Das biologische Geschlecht und die Partnerwahl hängen nicht zusammen. Intergeschlechtliche Menschen lieben, wen sie lieben wollen – genau wie jeder andere. Zu welchem Geschlecht sie sich hingezogen fühlen, ist also ganz individuell.
Können intersexuelle Menschen ihr Geschlecht angleichen lassen?

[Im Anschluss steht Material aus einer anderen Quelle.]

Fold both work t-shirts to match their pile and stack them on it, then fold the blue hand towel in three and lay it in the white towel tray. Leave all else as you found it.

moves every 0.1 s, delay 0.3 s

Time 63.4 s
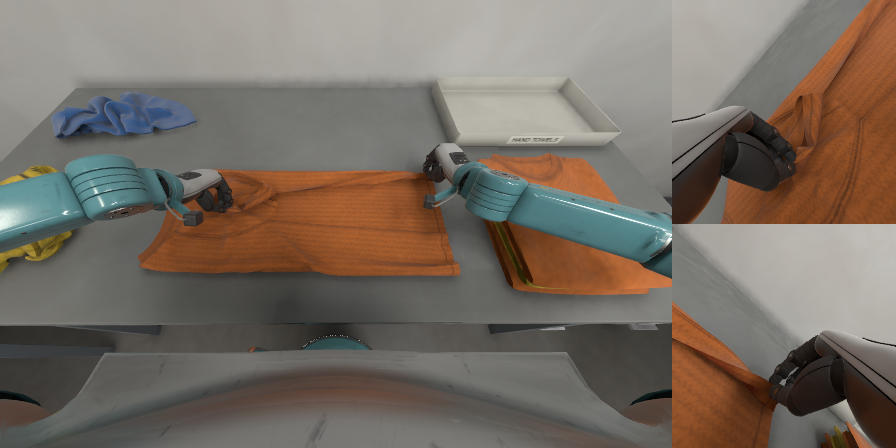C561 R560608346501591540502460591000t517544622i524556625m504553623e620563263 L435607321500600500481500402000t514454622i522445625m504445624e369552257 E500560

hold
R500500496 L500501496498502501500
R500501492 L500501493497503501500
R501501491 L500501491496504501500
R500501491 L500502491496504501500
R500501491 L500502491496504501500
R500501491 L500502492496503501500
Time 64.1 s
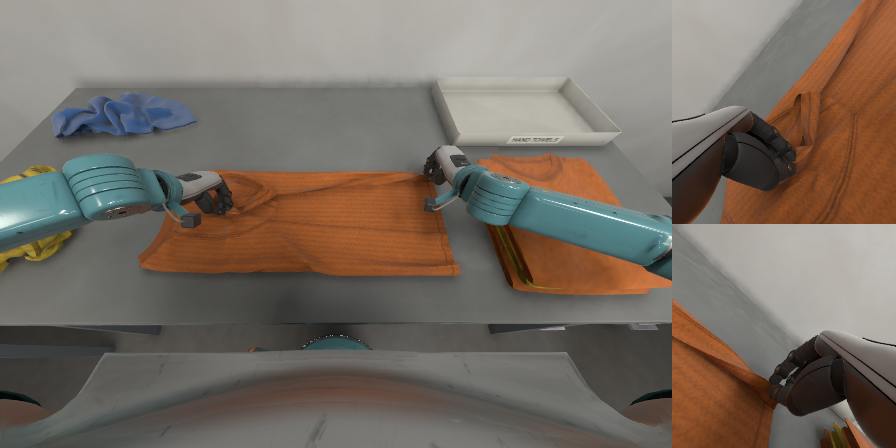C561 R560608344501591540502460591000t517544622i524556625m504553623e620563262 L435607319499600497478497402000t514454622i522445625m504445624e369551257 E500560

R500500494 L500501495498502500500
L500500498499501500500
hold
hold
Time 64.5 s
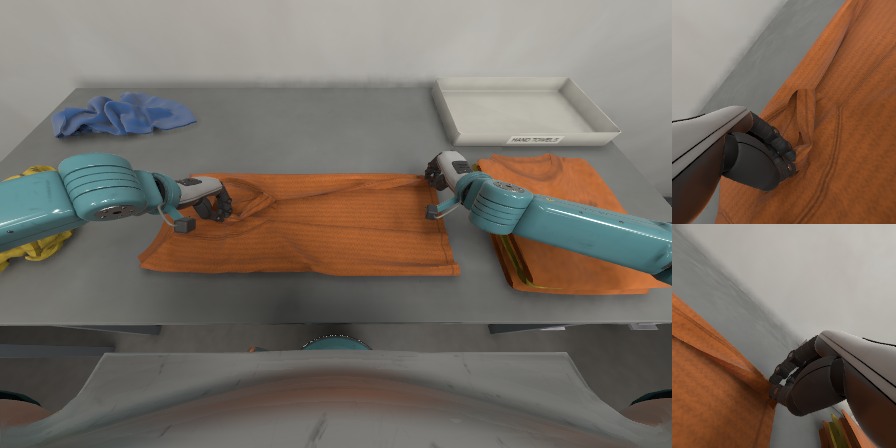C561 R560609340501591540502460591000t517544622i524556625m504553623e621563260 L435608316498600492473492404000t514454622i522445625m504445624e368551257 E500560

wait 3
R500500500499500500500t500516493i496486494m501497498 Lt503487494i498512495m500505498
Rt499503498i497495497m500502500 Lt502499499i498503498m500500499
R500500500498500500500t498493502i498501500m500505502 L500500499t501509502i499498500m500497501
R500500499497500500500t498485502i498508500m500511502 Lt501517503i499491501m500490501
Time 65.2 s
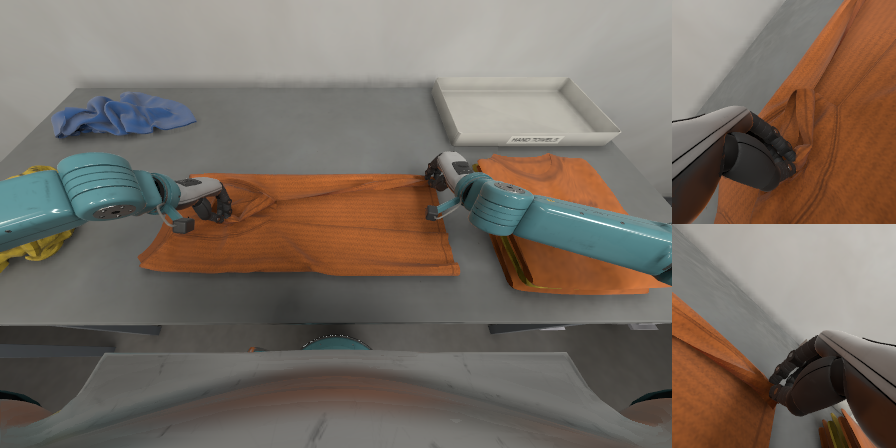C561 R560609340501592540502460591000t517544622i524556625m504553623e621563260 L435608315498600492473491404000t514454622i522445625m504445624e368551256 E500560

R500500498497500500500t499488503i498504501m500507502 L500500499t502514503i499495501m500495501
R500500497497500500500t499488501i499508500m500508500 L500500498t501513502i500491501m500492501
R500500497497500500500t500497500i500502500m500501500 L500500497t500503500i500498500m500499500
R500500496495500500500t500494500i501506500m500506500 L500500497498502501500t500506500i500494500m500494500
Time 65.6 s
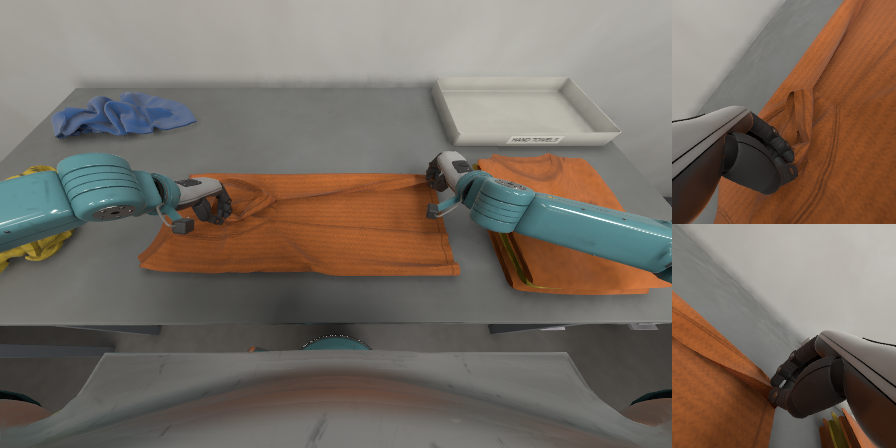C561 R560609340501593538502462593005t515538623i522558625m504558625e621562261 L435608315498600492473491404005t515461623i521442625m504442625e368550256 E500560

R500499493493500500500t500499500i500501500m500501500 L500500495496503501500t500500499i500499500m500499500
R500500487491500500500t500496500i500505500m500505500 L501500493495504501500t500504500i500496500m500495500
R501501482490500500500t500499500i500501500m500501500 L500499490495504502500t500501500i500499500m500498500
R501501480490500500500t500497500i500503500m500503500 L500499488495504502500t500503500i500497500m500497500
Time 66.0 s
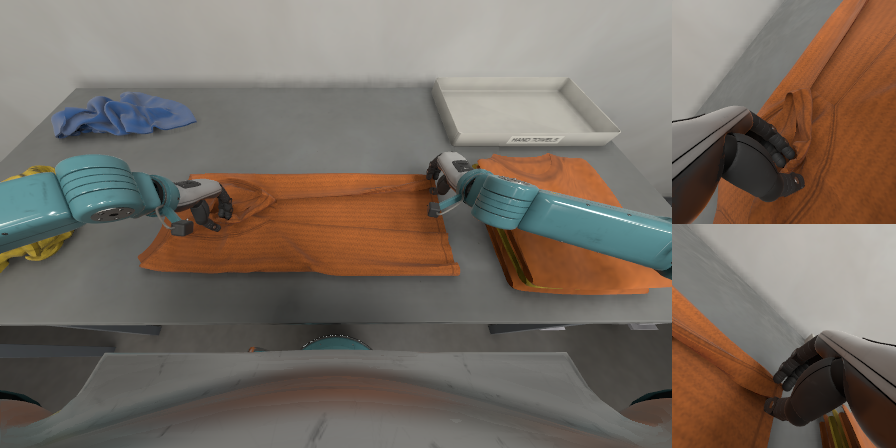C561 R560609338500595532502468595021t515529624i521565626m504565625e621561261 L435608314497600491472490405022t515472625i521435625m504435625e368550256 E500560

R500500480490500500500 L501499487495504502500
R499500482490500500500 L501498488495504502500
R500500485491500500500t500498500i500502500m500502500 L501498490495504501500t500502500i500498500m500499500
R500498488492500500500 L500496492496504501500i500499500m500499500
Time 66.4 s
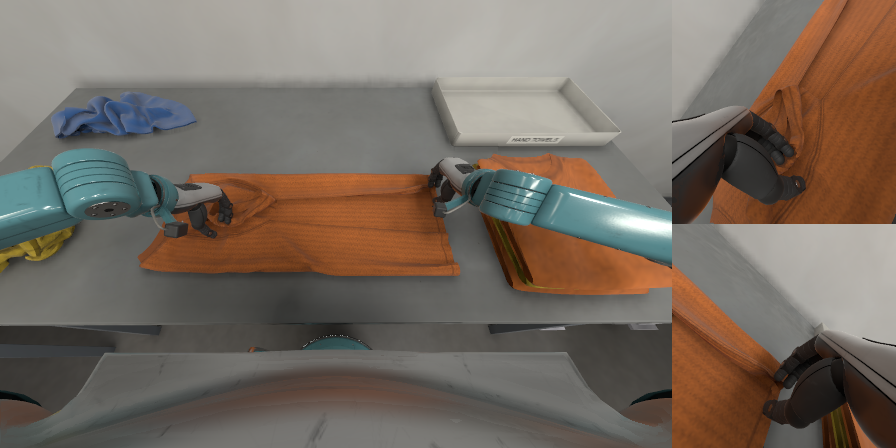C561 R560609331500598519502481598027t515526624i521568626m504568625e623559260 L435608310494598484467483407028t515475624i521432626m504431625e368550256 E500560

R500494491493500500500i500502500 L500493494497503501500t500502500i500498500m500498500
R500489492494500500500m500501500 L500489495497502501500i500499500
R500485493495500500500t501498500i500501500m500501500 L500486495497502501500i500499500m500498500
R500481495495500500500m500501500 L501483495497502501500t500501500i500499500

Zeigt ein Säugling nach der Geburt keine eindeutigen Geschlechtsmerkmale, wird oft eine geschlechtsangleichende Operation durchgeführt. Auch, wenn dies medizinisch nicht immer nötig ist. Gegen diese rein kosmetischen Eingriffe sprechen sich aber viele Betroffenenverbände aus. Sie empfinden es als Menschenrechtsverletzung, diese wichtige Entscheidung ohne den Willen des Kind zu treffen. Und viele wünschen sich auch eine gesetzliche Regelung, die medizinisch nicht notwendige Operationen ohne Einverständnis des Betroffenen verbietet. Besitzt ein Säugling zum Beispiel Eierstöcke und gleichzeitig Penis, würden Eltern und Ärzte über den Kopf des Kindes hinweg entscheiden, mit welcher „erzwungenen“ Geschlechteridentität es aufwächst. Eine Last, die schwerwiegende Folgen für das Kind haben kann. Diese Entscheidung sollte dem Menschen selbst überlassen werden, sobald er bereit dazu ist – sofern es medizinisch möglich ist, mit einer Operation zu warten.
Wie findet man heraus, ob man intersexuell ist?
Wer glaubt, möglicherweise intergeschlechtlich zu sein, und es herausfinden möchte, sollte einen Arzt aufsuchen. Die erste Anlaufstelle kann der Hausarzt sein. Er wird an einen Facharzt weiterleiten oder selbst mit Untersuchungen, wie beispielsweise einem Ultraschall, beginnen. Der Arzt kann auch beraten, wenn man über eine geschlechtsangleichende Operation nachdenkt. Beim Bundesverband Intersexuelle Menschen e. V. kannst du dir auch Rat von anderen intersexuellen Personen holen und dich austauschen.